Teri c mcluhan biography of mahatma gandhi
Khan Abdul Ghaffar Khan, or Frontier Gandhi, has always posed an equal challenge to both cynics and optimists. Optimists were hard put to explain why this should not be regarded as a stray miracle. Teri C. It also raises the bar on an old and complex question — how may we be realistic about non-violence as a method of political action.
Teri C. McLuhan, Director/Producer/Writer of THE FRONTIER GANDHI: BADSHAH KHAN, A TORCH FOR PEACE, is an international award-winning filmmaker.

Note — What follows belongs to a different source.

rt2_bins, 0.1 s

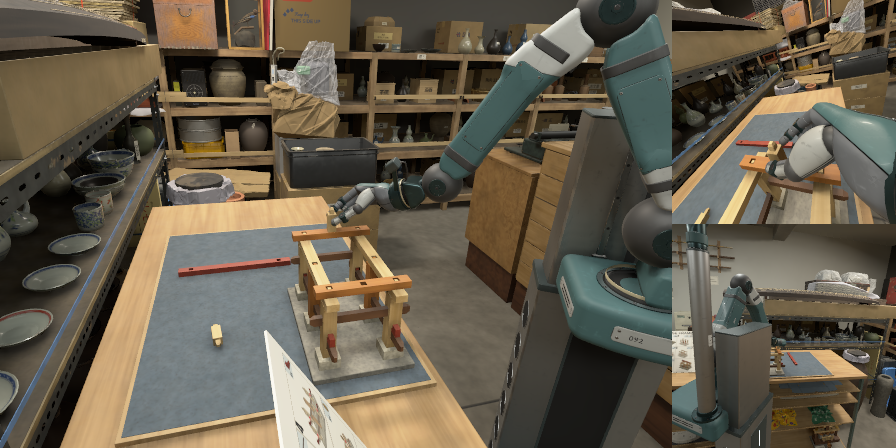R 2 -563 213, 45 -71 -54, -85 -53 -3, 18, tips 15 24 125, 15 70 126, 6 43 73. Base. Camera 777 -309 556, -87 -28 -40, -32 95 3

Born into an aristocratic Pashtun family in , Ghaffar Khan was drawn into the struggle against the British rule at an early age. He grew up in the Khyber Pass region, where bloody tribal feuds had been a way of life for many centuries. By the time Ghaffar Khan was a young man, the Pashtun tribes had been fighting the British rule with guns for over half a century.

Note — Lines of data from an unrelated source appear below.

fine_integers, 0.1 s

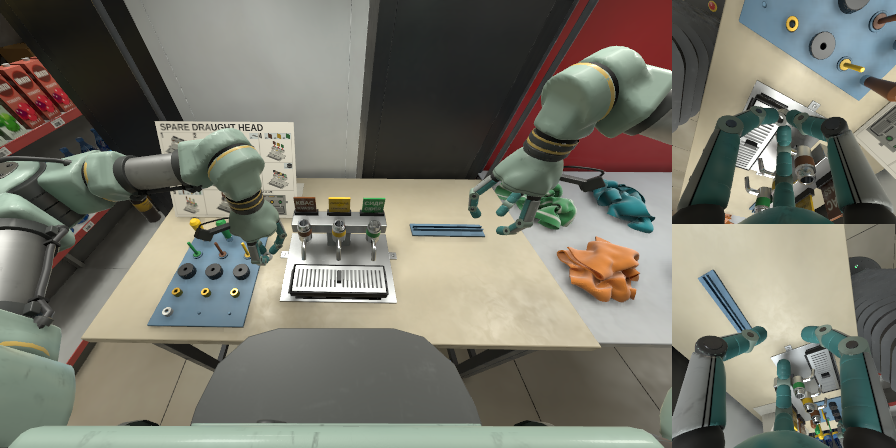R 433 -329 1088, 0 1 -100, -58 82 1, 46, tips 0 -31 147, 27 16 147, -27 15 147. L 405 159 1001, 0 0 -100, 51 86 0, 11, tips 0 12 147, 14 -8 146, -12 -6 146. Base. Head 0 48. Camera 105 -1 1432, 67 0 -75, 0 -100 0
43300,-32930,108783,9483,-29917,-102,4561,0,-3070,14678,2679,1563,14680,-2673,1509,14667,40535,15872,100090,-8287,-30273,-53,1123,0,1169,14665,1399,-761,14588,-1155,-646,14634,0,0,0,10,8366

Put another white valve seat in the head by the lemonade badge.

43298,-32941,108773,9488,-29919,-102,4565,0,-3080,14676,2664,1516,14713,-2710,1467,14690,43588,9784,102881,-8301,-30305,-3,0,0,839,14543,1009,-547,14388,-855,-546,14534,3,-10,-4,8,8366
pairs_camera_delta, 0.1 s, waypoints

It was partly the repeated failure of these violent revolts that set Ghaffar Khan in another direction. He did not discover non-violence through Mahatma Gandhi but he often said that his friendship with the Mahatma reaffirmed faith in this way of life.

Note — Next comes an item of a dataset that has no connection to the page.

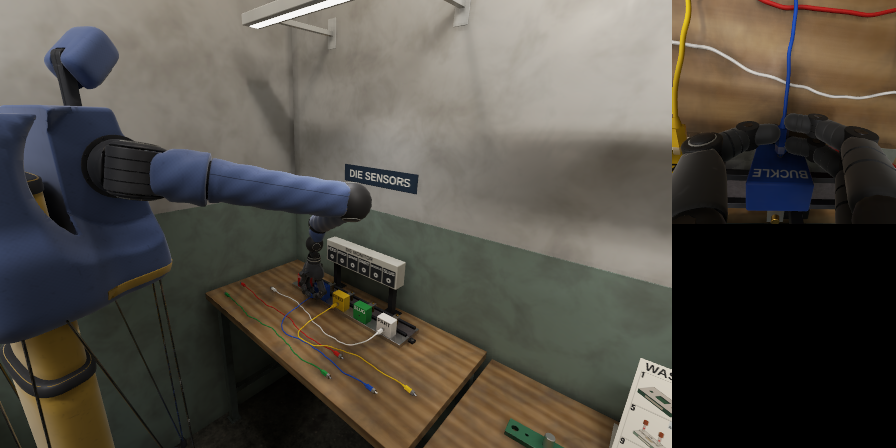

The documentary is the work of filmmaker and writer T.C. McLuhan, daughter of the Canadian media theorist Marshall McLuhan, who spent 21 years to bring the.
The life of Khan can change and will challenge many readers in the Middle East. Having found scores of these soldiers of non-violence — some of them over a hundred years old — McLuhan brought them together, probably for the first time in decades. Many showed up in their old uniforms of red-coloured home spun cloth. For the Pashtuns, red is the colour of courage and sacrifice.
Local spinning of yarn and weaving of cloth was a crucial element of the Khudai Kidmatgar — since self-sufficiency in the basic needs of life was an important value for them. Detailed interviews with the aged Khudai Kidmatgar bring alive both their dogged determination and the torture they suffered in British jails.